Grinding up humans for profits is nothing new: it is a central feature of capitalism. The difference this time is that it isn’t just enslaved peoples or workers being thrown into the money-making furnace. As evidenced by my fellow graduate student’s mental breakdown, even our best and brightest can be sacrificed to our new robot overlords. The A.I. tide is out at the beach and the tsunami is en route, so what do we do?
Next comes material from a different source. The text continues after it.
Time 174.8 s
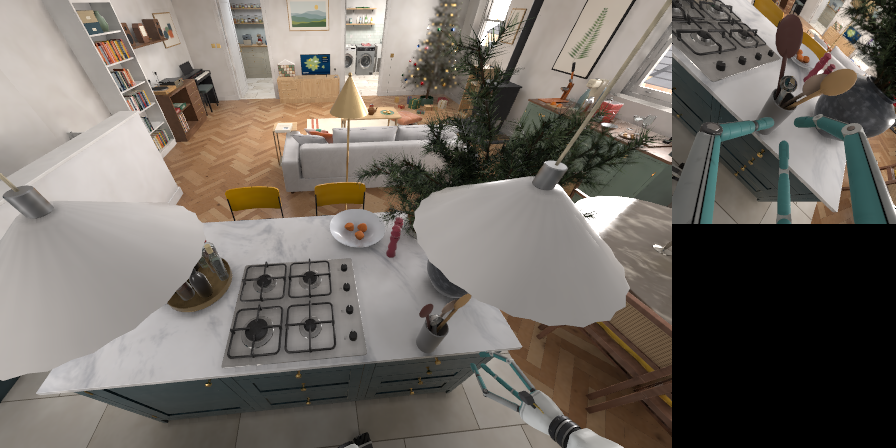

Looking back at the history of oppression, new problems need to first be named. Feminist theory taught us that women being treated as objects in the workplace was sexual harassment. Critical race theory informed us that white people having an inherent advantage that could never be obtained by non-white people was “whiteness as property.” Users of these parrots are losing touch with reality, so A.I. psychosis is a tempting moniker. Like internet addiction, people are spiraling into their machine intelligences and anthropomorphizing them into human beings, and it will only get worse. Tech developer Enias Cailliau has even created GirlfriendGPT, a companion simulator that will send you voice notes and selfies.
No matter what information is presented to those afflicted with A.I. psychosis, they will insist that their parrots are real people. Like other mental health issues, our solutions to breaking people out of this cycle are similar. Aversion therapy with a negative stimulus whenever they interact with a chatbot. Exposure therapy to glitches/breaks in the A.I. behaviors to prove that these digital personalities aren’t real. And, most importantly, nature therapy to get them away from the screens which continue to destroy their lives. Go touch some grass, as they say.
Reality is not the same as science fiction, even though we are living in a science fictional world. We don’t need to worry about androids being able to pass the Voight-Kampff empathy test from Bladerunner anytime soon—it is people who are transforming themselves into machines.
Jess Flarity is a PhD candidate at the University of New Hampshire studying science fiction and gender.